Insider's Guide to: Reading

Image credit: Andrew Smith

Ok, I’ll admit it straight off. Reading, on the surface, is not a very famous or notable place. It doesn’t have the sheer powerhouse quality of London, nor the idyllic serenity of rural England. When Reading-born Ricky Gervais set the film ‘Cemetery Junction’ in his hometown, he portrayed it as a stifling and inward-looking dump.

However, that was based on a Reading that doesn’t really exist anymore. In actual fact, Reading is now one of the fastest growing towns in England, and is even bigger than some cities - including Cambridge.
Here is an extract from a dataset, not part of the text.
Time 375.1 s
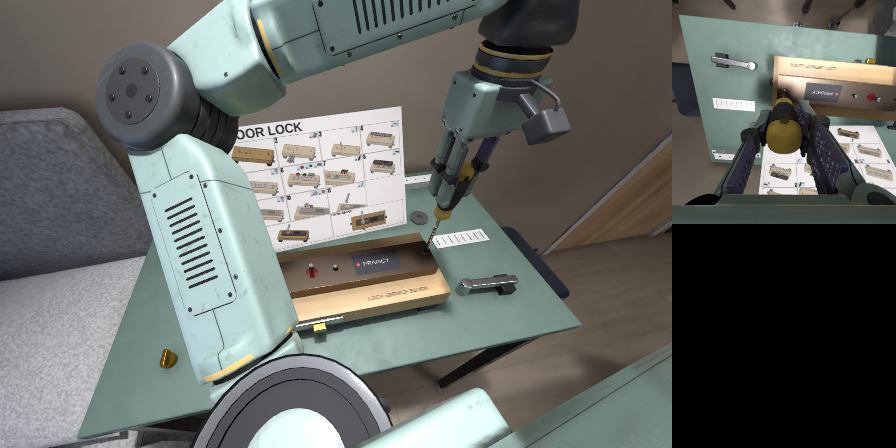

It may be one of the best places to be if you’re under the age of 25. Bars and pubs, in addition to a pair of very serviceable Wetherspoons, range from the idiosyncratic ‘The Alehouse’ to the seedy yet stylish ‘The Purple Turtle’ and the grimy ‘Pavlov’s Dog’. For clubbing, look out especially for ‘Skint Mondays’ at Sakura, which is still the best club night I’ve ever been too. The sizeable university helps with this, by stimulating a steady stream of youth-friendly events and establishments.

If you’re looking for a place to eat, Reading is crammed with all the usual chains. Nevertheless, there are some surprises amidst the Pizza Expresses. If you want an independent restaurant, with award-winning pies, ‘Sweeney and Todd’ is the place to go. The pies are to die for, although I wouldn’t worry: they haven’t mimicked the musical too literally. Other notable eateries include ‘The Royal Tandoori’, a fast-food joint called ‘Mekka Hut’, and a fantastic coffee and ice cream shop named ‘Tutti Frutti’. For shopping, Reading is pretty darn good. It has one of the biggest malls in the South – ‘The Oracle’. A huge factor in the town’s regeneration, this place contains every type of store imaginable.
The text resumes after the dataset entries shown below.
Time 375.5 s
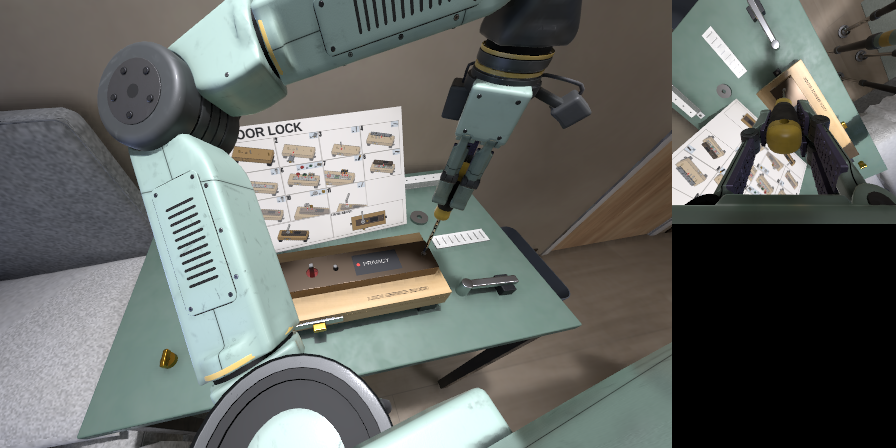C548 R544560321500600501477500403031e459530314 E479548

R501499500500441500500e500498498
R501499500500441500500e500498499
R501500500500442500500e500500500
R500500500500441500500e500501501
Reading is a very multicultural town. One quarter of its population were not born in the UK, including this writer. Hence, you are never far away from experiencing an entirely different culture. Along Oxford Road lies a whole plethora of shops stocking foreign and exotic foods. Polish, Irish, African and Bangledeshi communities rub shoulders, creating the best type of melting pot.

Admittedly, Reading does not have many “sights”. Still, you can certainly see one or two things while you’re visiting. You could head to the Madejski Stadium for a game of football or rugby, and whilst you’re here, you should probably visit the recently-shut Reading prison. This was where Oscar Wilde was sent after being convicted for homosexuality, and is the source of his ‘Ballad of Reading Gaol’. Relax afterwards in the nearby Forbury Gardens: this well-maintained public space is a little oasis of calm amidst the busy town centre.

Reading may quietly do its own thing, but that is increasingly putting it on the map. If you want to discover a growing town in the south of England, but don’t want to go bankrupt after five minutes, Reading town should be your primary destination.